What I’m reading, and where I’m reading it.

I forgot to include this one in the last round.

Sour Candy, by Kealan Patrick Burke, a novella that had me cringing with every page. Not gross-out cringing, but “this is a nightmare and I want to wake up but also see what’s going to happen” dread cringe. In the very best way. Tragic, occasionally funny, always scary.

This picture is a little bit of a cheat because I’m not in a bar. I do occasionally read other places! This one is a lunchtime read at Harbaugh’s Cafe. Great cover, eh?

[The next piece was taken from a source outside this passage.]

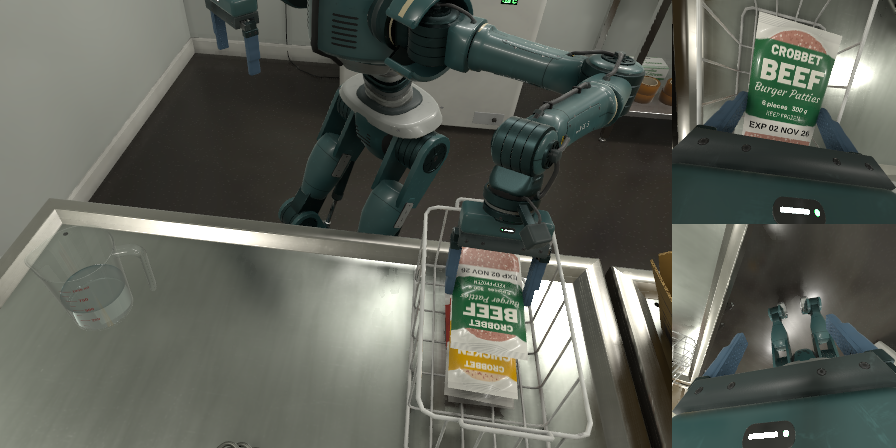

How High We Go in the Dark by Sequoia Nagamatsu is—and I don’t say this lightly—the most important book to come out about pandemics during the Covid pandemic years. Though he started writing it well before most people in the world had ever heard of a coronavirus, this book, which begins with the discovery of a centuries-old little girl who was killed by a virus, which is soon unleashed on the modern world, is relevant in a way a book deliberately about the real pandemic probably could not be. It’s about grieving and living, about family and purpose, it’s sad, and funny, and mysterious, and philosophical. I’m blown away. Also, I get to interview the author for the SIU Alumni Magazine. Cuz he went to SIU. Where I work.

I’m at Shotgun Eddy’s in Eddyville. The outdoor stage—which, in January, is not where Tim played—features a tie-line for horses. Eddyville bills itself as the Trail Riding Capitol of Illinois, and I’m pretty sure they own that claim. And yeah, that’s a good ol’ Stag beer.

Stay tuned. I’m reading now about the Mothman.

What I’m Reading. And Where I’m Reading It.

Since my husband is a gigging singer-songwriter, I get to bars and wineries and micro-brews a whole lot. And I’m the nerd who brings a book for the occasion. Here’s what I’ve started reading this new year.

Reading now: Ragman by JG Faherty. First off, what a great title for mummy horror! At The Liquor Hut, in McLeansboro.


And earlier this year, Road of Bones by Christopher Golden at 618 Taphouse drinking a hard cider brewed in St. Louis.

And the first book of the year was The Best Horror of the Year, vol. 14 edited by Ellen Datlow. Blue Sky Vineyard, Cabernet Franc.